Patty Timmons Women's Healthcare Scholarship
WinnerHi, my name is Lauryn. I live in Milwaukee, Wisconsin and I am currently working part-time as a medical assistant at Froedtert Hospital while enrolled full-time at Milwaukee Area Technical College for an associate degree in Healthcare Service Management. Balancing work, school, and motherhood is not always easy, but every long day reminds me exactly why I am doing this. I am a single mom of one, and she is the greatest blessing I could ever have. Watching her grow up seeing her mother chase her goals is something I hope shapes who she becomes. I want her to know that no circumstance is too heavy to carry when your purpose is bigger than your challenges.
I first started in the healthcare field as a dietary aid at a nursing home before COVID. That role may seem small on paper, but it changed me in ways I did not expect. Walking those halls every day, delivering meals, and stopping to listen to a resident tell a story they had probably told a hundred times — that was where I found my calling. Working there and building genuine relationships with the residents really shaped my passion for people, especially the elderly. They have so much wisdom, are seen as mentors, and play important roles in people's everyday lives as grandparents, aunts, uncles, and community pillars. That kind of influence is something we can never have too much of.
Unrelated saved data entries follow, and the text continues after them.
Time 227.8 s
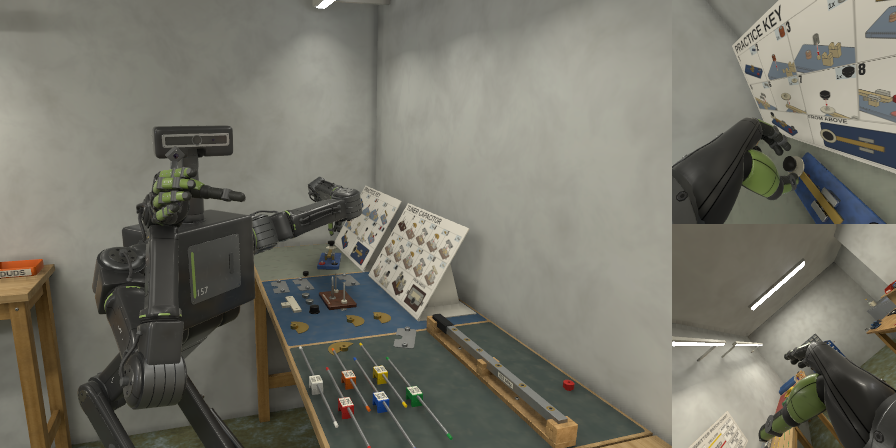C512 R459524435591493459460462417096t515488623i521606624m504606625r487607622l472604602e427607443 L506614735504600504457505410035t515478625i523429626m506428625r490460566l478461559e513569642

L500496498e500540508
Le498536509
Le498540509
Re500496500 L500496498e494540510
Then COVID hit, and I watched how vulnerable we truly were. I saw how quickly isolation, understaffing, and lack of oversight could strip dignity away from people who had spent their entire lives giving to others. I realized that my passion was not just about showing up with a warm smile — it was about making sure the systems around these individuals were working the way they should be. I have a lot of respect for our elders and believe they deserve protection, love, compassion, and a helping hand at the very least. That belief is no longer just personal — it has become my professional mission.
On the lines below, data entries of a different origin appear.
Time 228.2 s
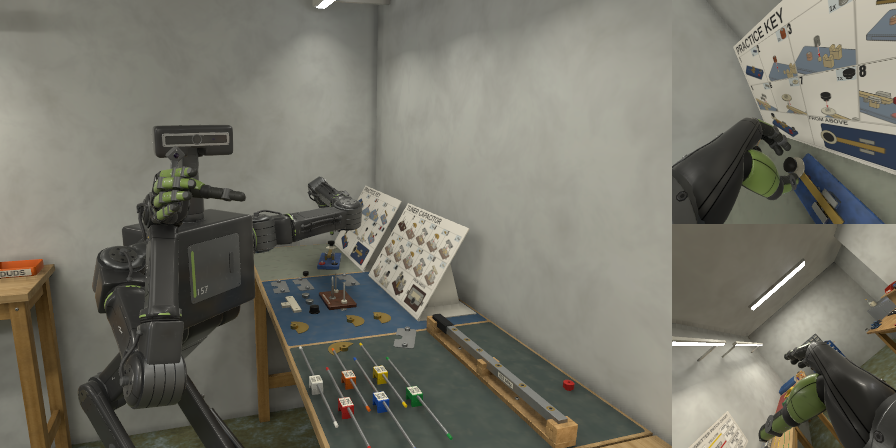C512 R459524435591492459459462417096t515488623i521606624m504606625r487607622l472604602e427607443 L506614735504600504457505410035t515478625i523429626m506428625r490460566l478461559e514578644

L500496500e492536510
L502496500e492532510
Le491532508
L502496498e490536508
That is what led me to pursue my degree in Healthcare Service Management. I wanted the knowledge and credentials to not only work within these systems but to improve them. My current role as a medical assistant at Froedtert has given me hands-on clinical experience, but my coursework is helping me understand the administrative, regulatory, and operational side of healthcare that I know will be essential to my long-term goals.
My plans in the healthcare field are to own or manage my own nursing home and, beyond that, to launch an inspection agency specifically for nursing homes and group homes. There is a real gap in accountability across these facilities, and families often have no reliable way of knowing whether their loved ones are being treated with the care they deserve. I want to be part of closing that gap — creating a layer of oversight that protects residents and holds facilities to a higher standard. Neglect in long-term care is not just a policy issue; it is a human rights issue, and I intend to treat it that way.
I also want to keep showing up as myself throughout all of it. My personality has created so many meaningful relationships already, and I want them to continue to grow and flourish. I believe that leadership rooted in genuine connection is what this field needs more of — and that is exactly the kind of leader I am working to become. This scholarship would bring me one step closer to making that vision a reality.